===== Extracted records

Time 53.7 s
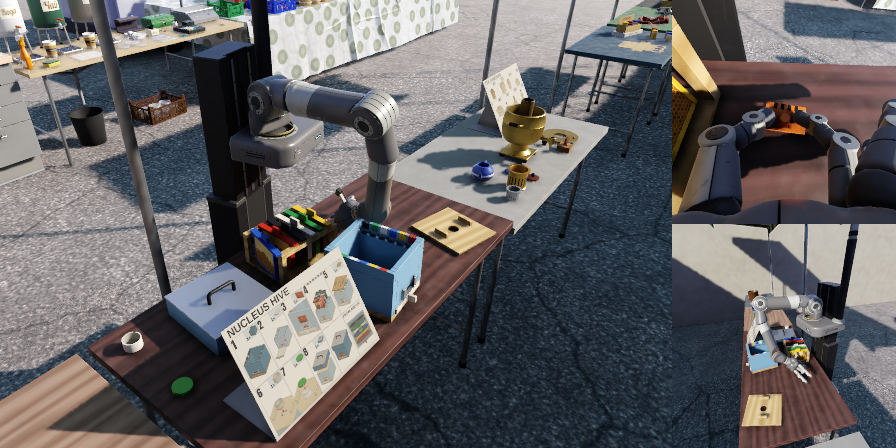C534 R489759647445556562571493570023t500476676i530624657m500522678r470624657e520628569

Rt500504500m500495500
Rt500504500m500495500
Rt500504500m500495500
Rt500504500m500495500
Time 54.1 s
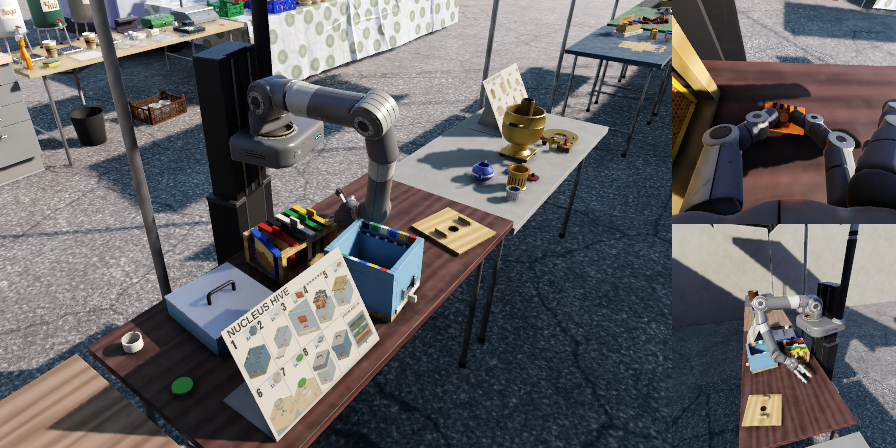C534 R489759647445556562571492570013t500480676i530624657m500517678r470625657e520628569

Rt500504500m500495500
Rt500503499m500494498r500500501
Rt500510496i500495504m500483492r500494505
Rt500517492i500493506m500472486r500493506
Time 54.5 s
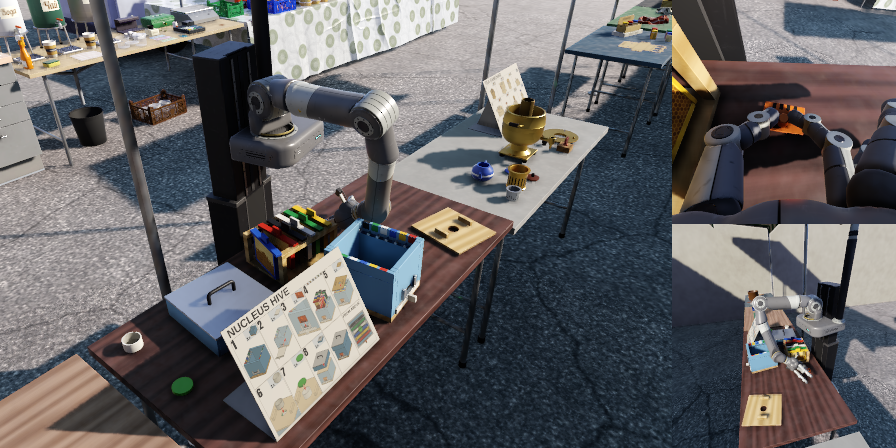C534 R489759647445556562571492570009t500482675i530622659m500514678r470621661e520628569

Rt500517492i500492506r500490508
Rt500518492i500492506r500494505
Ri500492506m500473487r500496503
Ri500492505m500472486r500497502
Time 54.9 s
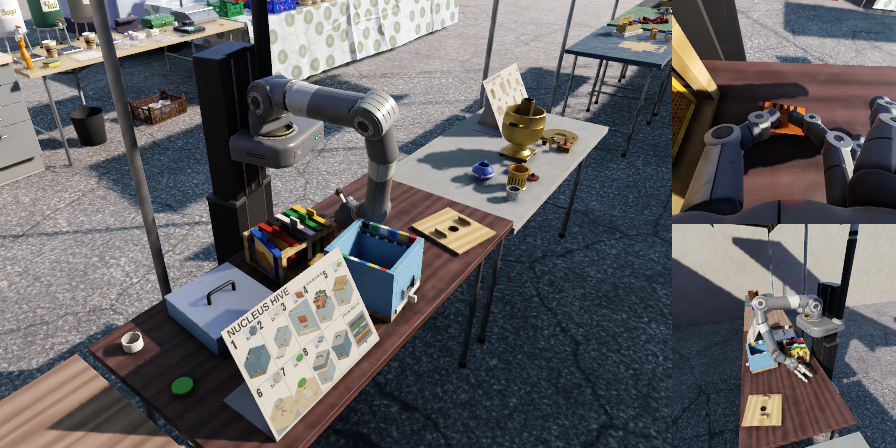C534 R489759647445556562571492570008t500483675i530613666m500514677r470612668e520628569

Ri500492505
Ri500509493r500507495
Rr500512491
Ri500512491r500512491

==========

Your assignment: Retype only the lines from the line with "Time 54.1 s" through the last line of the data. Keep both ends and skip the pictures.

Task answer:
Time 54.1 s
C534 R489759647445556562571492570013t500480676i530624657m500517678r470625657e520628569

Rt500504500m500495500
Rt500503499m500494498r500500501
Rt500510496i500495504m500483492r500494505
Rt500517492i500493506m500472486r500493506
Time 54.5 s
C534 R489759647445556562571492570009t500482675i530622659m500514678r470621661e520628569

Rt500517492i500492506r500490508
Rt500518492i500492506r500494505
Ri500492506m500473487r500496503
Ri500492505m500472486r500497502
Time 54.9 s
C534 R489759647445556562571492570008t500483675i530613666m500514677r470612668e520628569

Ri500492505
Ri500509493r500507495
Rr500512491
Ri500512491r500512491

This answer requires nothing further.